42. The method of claim 33 wherein the computing of a plurality of
utility costs comprises computing a plurality of utility costs
based on an objective function, and wherein the objective function
comprises a first component dependent upon the Contract Base Load
and an energy charge, a second component dependent upon an amount
of the estimated total customer load purchased at a corresponding
real time price, a third component dependent upon a highest
estimated demand and a demand charge, a fourth component dependent
upon on-site generation operational usage and a cost of the on-site
generation operational usage, and a fifth component dependent upon
capital depreciation and maintenance and on-site generation
capacity.
43. The method of claim 33 further comprising: implementing a
heuristic search for inputs based on the utility rate structures
and the Contract Base Load; computing the utility costs based on
the inputs as supplied by the heuristic search; and, applying a
simulation to the computed utility costs.
Description
TECHNICAL FIELD OF THE INVENTION
[0001] The present invention relates to the optimization of the
purchase of power from a utility.
BACKGROUND OF THE INVENTION
[0002] Currently, there are no efficient tools to help electric
utility customers negotiate superior energy contracts with electric
utility companies. Utility customers have a wealth of historical
data about their energy requirements and about real time prices of
energy. Although this data could help them in determining optimum
contract terms, there are no tools to assist electric utility
customers in using such data to choose a rate structure and to
specify a Contract Base Load (CBL) so that the customers can
intelligently enter into power supply contracts with their electric
utilities.
[0003] Moreover, on-site generation of electrical power is an
option to many customers. However, complex issues face these
customers in determining whether on-site generation of electrical
power is a viable alternative to the purchase of power from
electric utilities. For example, customers must determine whether
on-site generation equipment should be acquired and how much to
invest in the acquisition of on-site generation equipment.

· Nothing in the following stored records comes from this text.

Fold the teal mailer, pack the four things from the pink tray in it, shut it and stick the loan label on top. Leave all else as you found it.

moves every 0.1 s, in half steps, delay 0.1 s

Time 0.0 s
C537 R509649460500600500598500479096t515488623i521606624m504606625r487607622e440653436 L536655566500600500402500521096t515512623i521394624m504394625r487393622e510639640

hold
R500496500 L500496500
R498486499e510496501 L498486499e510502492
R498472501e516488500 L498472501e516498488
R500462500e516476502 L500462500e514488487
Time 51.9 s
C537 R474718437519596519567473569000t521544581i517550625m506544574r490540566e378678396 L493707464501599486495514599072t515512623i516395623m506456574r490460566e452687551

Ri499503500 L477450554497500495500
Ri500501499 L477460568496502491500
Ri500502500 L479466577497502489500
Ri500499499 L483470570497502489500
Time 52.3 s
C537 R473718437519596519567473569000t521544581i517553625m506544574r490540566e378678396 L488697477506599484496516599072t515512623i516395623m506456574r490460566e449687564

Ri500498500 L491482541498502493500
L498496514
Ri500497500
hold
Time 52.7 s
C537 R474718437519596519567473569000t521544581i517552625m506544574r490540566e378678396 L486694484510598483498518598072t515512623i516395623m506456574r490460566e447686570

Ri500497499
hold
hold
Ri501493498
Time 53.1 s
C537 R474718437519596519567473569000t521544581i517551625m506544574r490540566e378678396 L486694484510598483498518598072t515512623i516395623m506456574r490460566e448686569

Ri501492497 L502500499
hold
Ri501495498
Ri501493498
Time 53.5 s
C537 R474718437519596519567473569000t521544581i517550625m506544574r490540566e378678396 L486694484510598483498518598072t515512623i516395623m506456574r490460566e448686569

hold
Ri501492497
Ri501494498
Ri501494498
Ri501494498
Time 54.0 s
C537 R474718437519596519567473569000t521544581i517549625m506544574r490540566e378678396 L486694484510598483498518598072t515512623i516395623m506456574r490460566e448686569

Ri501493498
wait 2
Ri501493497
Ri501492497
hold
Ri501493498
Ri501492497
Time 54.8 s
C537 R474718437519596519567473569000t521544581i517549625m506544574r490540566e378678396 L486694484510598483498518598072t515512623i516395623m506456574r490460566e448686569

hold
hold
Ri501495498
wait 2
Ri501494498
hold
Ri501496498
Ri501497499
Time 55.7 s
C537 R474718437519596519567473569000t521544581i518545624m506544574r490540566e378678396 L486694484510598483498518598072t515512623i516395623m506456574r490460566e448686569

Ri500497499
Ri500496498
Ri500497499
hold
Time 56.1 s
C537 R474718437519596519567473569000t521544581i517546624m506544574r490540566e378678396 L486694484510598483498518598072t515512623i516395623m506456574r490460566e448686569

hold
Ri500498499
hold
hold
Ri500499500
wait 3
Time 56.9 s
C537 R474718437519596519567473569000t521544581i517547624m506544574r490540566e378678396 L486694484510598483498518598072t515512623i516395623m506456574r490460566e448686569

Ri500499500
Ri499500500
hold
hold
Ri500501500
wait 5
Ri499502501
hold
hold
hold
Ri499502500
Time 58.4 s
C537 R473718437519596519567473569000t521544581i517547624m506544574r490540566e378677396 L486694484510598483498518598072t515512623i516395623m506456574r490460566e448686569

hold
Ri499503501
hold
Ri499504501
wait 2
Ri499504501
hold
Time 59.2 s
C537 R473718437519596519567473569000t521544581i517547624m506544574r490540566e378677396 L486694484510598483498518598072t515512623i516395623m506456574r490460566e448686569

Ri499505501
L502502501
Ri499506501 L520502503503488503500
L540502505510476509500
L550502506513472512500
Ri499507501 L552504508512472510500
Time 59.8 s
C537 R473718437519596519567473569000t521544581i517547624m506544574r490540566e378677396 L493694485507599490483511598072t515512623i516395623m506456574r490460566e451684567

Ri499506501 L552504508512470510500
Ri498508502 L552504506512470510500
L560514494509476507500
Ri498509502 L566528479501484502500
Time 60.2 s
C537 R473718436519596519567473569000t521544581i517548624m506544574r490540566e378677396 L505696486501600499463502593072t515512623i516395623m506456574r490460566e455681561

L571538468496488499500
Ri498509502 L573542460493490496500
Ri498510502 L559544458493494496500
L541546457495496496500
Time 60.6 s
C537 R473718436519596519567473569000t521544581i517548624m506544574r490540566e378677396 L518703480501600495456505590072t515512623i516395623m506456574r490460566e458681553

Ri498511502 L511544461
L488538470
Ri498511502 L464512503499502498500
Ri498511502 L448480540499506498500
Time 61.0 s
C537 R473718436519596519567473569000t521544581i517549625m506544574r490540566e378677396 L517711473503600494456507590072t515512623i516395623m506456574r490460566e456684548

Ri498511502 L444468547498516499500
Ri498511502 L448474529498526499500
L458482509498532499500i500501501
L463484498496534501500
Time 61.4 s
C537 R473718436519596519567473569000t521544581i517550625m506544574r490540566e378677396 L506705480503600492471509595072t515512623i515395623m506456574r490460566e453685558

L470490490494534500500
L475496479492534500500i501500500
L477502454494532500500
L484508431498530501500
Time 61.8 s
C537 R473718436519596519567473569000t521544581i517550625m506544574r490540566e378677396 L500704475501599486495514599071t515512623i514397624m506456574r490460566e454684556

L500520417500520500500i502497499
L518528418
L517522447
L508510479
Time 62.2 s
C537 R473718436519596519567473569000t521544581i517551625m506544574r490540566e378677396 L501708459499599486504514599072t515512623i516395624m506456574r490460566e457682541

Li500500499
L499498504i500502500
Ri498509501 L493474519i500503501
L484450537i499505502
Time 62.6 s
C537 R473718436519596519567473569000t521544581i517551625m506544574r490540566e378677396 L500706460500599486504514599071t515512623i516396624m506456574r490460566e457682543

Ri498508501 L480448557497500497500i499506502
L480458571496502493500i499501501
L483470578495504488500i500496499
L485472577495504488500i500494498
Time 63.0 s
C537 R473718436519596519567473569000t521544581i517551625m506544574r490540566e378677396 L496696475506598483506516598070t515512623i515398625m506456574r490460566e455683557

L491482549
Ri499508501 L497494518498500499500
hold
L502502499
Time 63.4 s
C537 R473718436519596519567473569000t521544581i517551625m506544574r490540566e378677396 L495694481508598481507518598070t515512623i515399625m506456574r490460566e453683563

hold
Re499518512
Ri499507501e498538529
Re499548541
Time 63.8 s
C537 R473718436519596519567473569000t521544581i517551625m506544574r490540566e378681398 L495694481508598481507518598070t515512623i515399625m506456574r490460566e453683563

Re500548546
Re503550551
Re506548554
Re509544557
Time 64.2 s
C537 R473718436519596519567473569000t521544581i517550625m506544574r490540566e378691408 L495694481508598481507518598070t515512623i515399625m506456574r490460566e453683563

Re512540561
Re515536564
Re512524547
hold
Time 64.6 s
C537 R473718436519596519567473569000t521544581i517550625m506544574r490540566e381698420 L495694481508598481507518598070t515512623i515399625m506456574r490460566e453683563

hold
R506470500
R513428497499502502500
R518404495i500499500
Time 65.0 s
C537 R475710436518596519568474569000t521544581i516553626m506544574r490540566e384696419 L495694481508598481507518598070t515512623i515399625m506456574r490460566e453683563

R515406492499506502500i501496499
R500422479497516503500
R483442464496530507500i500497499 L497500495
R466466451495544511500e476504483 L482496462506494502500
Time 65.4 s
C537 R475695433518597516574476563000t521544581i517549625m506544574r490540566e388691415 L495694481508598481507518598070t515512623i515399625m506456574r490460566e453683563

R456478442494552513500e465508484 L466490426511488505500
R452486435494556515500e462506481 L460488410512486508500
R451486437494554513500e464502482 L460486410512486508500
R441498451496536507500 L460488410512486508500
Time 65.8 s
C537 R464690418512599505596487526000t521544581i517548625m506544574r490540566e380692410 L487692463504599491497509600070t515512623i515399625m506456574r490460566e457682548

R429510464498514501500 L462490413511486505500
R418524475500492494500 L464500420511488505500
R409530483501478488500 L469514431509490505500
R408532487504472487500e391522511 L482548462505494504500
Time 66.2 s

Moreover, the purchase of such equipment raises additional
questions affecting these investment decisions such as determining
when such on-site generation equipment should be engaged, and the
extent to which the on-site generation equipment should be engaged.
It is also necessary to determine the cost of running and
maintaining the on-site generation equipment.
[0004] These decisions need to be made so as to minimize the total
annual cost of electrical power to the customer. The total annual
cost of electrical power is based on (a) the pricing logic of the
rate structure (that typically includes an energy charge and a
demand charge) relative to the Contract Base Load, (b) the cost of
purchasing energy at the real time price, (c) any capital
investment that is required for on-site generation equipment, and
(d) the costs of operating and maintaining on-site generation
equipment.
[0005] As can be seen, these decisions present electric utility
customers with a complex commercial problem. Unfortunately, current
tools that are intended to help these customers deal with this
complex problem are too simple to be of significant use. Indeed,
many customers would rather rely on their instincts and experience
in making these decisions.
[0006] The present invention, in one of its embodiments, offers a
more rigorous tool to help utility customers deal with the
complexities of determining the most cost effective terms in power
supply contracts.
SUMMARY OF THE INVENTION
[0007] In accordance with one aspect of the present invention, a
method is provided to determine a lowest utility cost relative to a
plurality of utility rate structures, to an estimated customer
load, and to a temporal resolution of a Contract Base Load. The
method comprises the following: computing a plurality of utility
costs based on combinations of each of the rate structures, the
estimated customer load, and the temporal resolution of the
Contract Base Load; and, selecting the rate structure and Contract
Base Load producing the lowest utility cost.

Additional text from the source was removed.